Sunday, February 21, 2016

The Studs Terkel Radio Archive


             Louis “Studs” Terkel (May 16, 1912—October 31, 2008) was an American author, historian, and radio broadcaster.  In 1985, he received a Pulitzer Prize for General Non-Fiction for “The Good War”: An Oral History of World War II; his book Working: People Talk About What They Do All Day and How They Feel About What They Do was turned into a Broadway show in 1978 and in 1982 was broadcast on public television.  One of his main goals throughout his career was the preservation of American oral history through his writings and other works, and documenting the stories of a wide range of Americans and the variety of issues they faced in their lives; in particular, he championed marginalized and disenfranchised groups whose stories and recollections were in danger of being lost or neglected.  He spent all but the first eight years of his life in Chicago, and became a well-known and much-loved member of the community and living symbol of the city during the course of his 96 years.

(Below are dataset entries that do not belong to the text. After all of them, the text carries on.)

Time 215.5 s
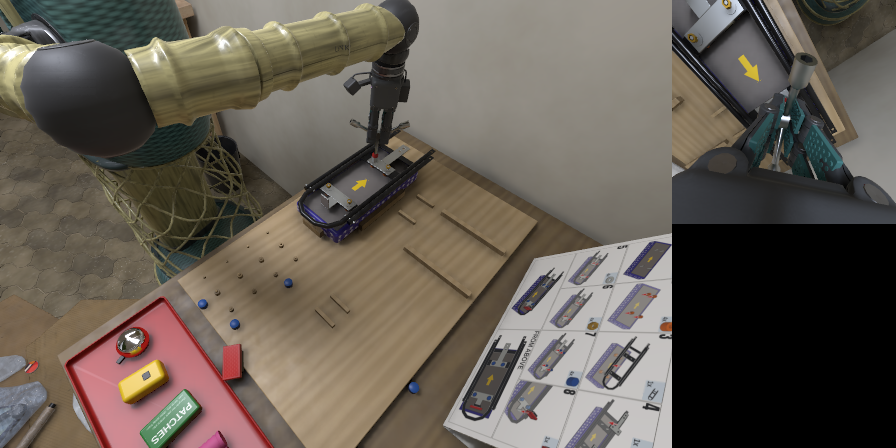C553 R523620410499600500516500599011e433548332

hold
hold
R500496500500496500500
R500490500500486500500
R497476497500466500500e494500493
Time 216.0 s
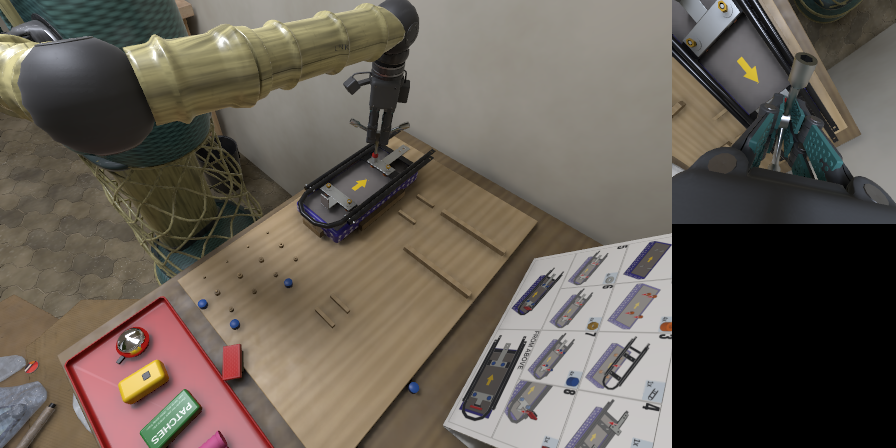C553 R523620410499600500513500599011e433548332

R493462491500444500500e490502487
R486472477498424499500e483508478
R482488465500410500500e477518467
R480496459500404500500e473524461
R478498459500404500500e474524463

            As a young man during the Depression, Terkel began working in radio after joining the Works Progress Administration’s (WPA) Federal Writers’ Project; after spending some time in the Army during World War II, in 1945 he began working as a DJ and writing scripts for radio programs at several Chicago stations.  In 1952, he joined WFMT-FM and became the host of The Studs Terkel Program, an hour-long weekday broadcast on which he conducted interviews of both the world-famous and the unknown, as well as discussing current affairs, and in 1970, after eighteen years as a Chicago-area institution, his program was syndicated through the WFMT Radio Network (a spin-off of the station intended to distribute arts programming to radio stations worldwide), giving him a nationwide, if not international, audience as well.   After Terkel retired from WFMT in 1997 after 45 years on the air, he and the station donated thousands of hours of his broadcast recordings in 1998 to the Chicago Historical Museum for preservation and to form the basis of a collection. 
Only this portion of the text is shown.